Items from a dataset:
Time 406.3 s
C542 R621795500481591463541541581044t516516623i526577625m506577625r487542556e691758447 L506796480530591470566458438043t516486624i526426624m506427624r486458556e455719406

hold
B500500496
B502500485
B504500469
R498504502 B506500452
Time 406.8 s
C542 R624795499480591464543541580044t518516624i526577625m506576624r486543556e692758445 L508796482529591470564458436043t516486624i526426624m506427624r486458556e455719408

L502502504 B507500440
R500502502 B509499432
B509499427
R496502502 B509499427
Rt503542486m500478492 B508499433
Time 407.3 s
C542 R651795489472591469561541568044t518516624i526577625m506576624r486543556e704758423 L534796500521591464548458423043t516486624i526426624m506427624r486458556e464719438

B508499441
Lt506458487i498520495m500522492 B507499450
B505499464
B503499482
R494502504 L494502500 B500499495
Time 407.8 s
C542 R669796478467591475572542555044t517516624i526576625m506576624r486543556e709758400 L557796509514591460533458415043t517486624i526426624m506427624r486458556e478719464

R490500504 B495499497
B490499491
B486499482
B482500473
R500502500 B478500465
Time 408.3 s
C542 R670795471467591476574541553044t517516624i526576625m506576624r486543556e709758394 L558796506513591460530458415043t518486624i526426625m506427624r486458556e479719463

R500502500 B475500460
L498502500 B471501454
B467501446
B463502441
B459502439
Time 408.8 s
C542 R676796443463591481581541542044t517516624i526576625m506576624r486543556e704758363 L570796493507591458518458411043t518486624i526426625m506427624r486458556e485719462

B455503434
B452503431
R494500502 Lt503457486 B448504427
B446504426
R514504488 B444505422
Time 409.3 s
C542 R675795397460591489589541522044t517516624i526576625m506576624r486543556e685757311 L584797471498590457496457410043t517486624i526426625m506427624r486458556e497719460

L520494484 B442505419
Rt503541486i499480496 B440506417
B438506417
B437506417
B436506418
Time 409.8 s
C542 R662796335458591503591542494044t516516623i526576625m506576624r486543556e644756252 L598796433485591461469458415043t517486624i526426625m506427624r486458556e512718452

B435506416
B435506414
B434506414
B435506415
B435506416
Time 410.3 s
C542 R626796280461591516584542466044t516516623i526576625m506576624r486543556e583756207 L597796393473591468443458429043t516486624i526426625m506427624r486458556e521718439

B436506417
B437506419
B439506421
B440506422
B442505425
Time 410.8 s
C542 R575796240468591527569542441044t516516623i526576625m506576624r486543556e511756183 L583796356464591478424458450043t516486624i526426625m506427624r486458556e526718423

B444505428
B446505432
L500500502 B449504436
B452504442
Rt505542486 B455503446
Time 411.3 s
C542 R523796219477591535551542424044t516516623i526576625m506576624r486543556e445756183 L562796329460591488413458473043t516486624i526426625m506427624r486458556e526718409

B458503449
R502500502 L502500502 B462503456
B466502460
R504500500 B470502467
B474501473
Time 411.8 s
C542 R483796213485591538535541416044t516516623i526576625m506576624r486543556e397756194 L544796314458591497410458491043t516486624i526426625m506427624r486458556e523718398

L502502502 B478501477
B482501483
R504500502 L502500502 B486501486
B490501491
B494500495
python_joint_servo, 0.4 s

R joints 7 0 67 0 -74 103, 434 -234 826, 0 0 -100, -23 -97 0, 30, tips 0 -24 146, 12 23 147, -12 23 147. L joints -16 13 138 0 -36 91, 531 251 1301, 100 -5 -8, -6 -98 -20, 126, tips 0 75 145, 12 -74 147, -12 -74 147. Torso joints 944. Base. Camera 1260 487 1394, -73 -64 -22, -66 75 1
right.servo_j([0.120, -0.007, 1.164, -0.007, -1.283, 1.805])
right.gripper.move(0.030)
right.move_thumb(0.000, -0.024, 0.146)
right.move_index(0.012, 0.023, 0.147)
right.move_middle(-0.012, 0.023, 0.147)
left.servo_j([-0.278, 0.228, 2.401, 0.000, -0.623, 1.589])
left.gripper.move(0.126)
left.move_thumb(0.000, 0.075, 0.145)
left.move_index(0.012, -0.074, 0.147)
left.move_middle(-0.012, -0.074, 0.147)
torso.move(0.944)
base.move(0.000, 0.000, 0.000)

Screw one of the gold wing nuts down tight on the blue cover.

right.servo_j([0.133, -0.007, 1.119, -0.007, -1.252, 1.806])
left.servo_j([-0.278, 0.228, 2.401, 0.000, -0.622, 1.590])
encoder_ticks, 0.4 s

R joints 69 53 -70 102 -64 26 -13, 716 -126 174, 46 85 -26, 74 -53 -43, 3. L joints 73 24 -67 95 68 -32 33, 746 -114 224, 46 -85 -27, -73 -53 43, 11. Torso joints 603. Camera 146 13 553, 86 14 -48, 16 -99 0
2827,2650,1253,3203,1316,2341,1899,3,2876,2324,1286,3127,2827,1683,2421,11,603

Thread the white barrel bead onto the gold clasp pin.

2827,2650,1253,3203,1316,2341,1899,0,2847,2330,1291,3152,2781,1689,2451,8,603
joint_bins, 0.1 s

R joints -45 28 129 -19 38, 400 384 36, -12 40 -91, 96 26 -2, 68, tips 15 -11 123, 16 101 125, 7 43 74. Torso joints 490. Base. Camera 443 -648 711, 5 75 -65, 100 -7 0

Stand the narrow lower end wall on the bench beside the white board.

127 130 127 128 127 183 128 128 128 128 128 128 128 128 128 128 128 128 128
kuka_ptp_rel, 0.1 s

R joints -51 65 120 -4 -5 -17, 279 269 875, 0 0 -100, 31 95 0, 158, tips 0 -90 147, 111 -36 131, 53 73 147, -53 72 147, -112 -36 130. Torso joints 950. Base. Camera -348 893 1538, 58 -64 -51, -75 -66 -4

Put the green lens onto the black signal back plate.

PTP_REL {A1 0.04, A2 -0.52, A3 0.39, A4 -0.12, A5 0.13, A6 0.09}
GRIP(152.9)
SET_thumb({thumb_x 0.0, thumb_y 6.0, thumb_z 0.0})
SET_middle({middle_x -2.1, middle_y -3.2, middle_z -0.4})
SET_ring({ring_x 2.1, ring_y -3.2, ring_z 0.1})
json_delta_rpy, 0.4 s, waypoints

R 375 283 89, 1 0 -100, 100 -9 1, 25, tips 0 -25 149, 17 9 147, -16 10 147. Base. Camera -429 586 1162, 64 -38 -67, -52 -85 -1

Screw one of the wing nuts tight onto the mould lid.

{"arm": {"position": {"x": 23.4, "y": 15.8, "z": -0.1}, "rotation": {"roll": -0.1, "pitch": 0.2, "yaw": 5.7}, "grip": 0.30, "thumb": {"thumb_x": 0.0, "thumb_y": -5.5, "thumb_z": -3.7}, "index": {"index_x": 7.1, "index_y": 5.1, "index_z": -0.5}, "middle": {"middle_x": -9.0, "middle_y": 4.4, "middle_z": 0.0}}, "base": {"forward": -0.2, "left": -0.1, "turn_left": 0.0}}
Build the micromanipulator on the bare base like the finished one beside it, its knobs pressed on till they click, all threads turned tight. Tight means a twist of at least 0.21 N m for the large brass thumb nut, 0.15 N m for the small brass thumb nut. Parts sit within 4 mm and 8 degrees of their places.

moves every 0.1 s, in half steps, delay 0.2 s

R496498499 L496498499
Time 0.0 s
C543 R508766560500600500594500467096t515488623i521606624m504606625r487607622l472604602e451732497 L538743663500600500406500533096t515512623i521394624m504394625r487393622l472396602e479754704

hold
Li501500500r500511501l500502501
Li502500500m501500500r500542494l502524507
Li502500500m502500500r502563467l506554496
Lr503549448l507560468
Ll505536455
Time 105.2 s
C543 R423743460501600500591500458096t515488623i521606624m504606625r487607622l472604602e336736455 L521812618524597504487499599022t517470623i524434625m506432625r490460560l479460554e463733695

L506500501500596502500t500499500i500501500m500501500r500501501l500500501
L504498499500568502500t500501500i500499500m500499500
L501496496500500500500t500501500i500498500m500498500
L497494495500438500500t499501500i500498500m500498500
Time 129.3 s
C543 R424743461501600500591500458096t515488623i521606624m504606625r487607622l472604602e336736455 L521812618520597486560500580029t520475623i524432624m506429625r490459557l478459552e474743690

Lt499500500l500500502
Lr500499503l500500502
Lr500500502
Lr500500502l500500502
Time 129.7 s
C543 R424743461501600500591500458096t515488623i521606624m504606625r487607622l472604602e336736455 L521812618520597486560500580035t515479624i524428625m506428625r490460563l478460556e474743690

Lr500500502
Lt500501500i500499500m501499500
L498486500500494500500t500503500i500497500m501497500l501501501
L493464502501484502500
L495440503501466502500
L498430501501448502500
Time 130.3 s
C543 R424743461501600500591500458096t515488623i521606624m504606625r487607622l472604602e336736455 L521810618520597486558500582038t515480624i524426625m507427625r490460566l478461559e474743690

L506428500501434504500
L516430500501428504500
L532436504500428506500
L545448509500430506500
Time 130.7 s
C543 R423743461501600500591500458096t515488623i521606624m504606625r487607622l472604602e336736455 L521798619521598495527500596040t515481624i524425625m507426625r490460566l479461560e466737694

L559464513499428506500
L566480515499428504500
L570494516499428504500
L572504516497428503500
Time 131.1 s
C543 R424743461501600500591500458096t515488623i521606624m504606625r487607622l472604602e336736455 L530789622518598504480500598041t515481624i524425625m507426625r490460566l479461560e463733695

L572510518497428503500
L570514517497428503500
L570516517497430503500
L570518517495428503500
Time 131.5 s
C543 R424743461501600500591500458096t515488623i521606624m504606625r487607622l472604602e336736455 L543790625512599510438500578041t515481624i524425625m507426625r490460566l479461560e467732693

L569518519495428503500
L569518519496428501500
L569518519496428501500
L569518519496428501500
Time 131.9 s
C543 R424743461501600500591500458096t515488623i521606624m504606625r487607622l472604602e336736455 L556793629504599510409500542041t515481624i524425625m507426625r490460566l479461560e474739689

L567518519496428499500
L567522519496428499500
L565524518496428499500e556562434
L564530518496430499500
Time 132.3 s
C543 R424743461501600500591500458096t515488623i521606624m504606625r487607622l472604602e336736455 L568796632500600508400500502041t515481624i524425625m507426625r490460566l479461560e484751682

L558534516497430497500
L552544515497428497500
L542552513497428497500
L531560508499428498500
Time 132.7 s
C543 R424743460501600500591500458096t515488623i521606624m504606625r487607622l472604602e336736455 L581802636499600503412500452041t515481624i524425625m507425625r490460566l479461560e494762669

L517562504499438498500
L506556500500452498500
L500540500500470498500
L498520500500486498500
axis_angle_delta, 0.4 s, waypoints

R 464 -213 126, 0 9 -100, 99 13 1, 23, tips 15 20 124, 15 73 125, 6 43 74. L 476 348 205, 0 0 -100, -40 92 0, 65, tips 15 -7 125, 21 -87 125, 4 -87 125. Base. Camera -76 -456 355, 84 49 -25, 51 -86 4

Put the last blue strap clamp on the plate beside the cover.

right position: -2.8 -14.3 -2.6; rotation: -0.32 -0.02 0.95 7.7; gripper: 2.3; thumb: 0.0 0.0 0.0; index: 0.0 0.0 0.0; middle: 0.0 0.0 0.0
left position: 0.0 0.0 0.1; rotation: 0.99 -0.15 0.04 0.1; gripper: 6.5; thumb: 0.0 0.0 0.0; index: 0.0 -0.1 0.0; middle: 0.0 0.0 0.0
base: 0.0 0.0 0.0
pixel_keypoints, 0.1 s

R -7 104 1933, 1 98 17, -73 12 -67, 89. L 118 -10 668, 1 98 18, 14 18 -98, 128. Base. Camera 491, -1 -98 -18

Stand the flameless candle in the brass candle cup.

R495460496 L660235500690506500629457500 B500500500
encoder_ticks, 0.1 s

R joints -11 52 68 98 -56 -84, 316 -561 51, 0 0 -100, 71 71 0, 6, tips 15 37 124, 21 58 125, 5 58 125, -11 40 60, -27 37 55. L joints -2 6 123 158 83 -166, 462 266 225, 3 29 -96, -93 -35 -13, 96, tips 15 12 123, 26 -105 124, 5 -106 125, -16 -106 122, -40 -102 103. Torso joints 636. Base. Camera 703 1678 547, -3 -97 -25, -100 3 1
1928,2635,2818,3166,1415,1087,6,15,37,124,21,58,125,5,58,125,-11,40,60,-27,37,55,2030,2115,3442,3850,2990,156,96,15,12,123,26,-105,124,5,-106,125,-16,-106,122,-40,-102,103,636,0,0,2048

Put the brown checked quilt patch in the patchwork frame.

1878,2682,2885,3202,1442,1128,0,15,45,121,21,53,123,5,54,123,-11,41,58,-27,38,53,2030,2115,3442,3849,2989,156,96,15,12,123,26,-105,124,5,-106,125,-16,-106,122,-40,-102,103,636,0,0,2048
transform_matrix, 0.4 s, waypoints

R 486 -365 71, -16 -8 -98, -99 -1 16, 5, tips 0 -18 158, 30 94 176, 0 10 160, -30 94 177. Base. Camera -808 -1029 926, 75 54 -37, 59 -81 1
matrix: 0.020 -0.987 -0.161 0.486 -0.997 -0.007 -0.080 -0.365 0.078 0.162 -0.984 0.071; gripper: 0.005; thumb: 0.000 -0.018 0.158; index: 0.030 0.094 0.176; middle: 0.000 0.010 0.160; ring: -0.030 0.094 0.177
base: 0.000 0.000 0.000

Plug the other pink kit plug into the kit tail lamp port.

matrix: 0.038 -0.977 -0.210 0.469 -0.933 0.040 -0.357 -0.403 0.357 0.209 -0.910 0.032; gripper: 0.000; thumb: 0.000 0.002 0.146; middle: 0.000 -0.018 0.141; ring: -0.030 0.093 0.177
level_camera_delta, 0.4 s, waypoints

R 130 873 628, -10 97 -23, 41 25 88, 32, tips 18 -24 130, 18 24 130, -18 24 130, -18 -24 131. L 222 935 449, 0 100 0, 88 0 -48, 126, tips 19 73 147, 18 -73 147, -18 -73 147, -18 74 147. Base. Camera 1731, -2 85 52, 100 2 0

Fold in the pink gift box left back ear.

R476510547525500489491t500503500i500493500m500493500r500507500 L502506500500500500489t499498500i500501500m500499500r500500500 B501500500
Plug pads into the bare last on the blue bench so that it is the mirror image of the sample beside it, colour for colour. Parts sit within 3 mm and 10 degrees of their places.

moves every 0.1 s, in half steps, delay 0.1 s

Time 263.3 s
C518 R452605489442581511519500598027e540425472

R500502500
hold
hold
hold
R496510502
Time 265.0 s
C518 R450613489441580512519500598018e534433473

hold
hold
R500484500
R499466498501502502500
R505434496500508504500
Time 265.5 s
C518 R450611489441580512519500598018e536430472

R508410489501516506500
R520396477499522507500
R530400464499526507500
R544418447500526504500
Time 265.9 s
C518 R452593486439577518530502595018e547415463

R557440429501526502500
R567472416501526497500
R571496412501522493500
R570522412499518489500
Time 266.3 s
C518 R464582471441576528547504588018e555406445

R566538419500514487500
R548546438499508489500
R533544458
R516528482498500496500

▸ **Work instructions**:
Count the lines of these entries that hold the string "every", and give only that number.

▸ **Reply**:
2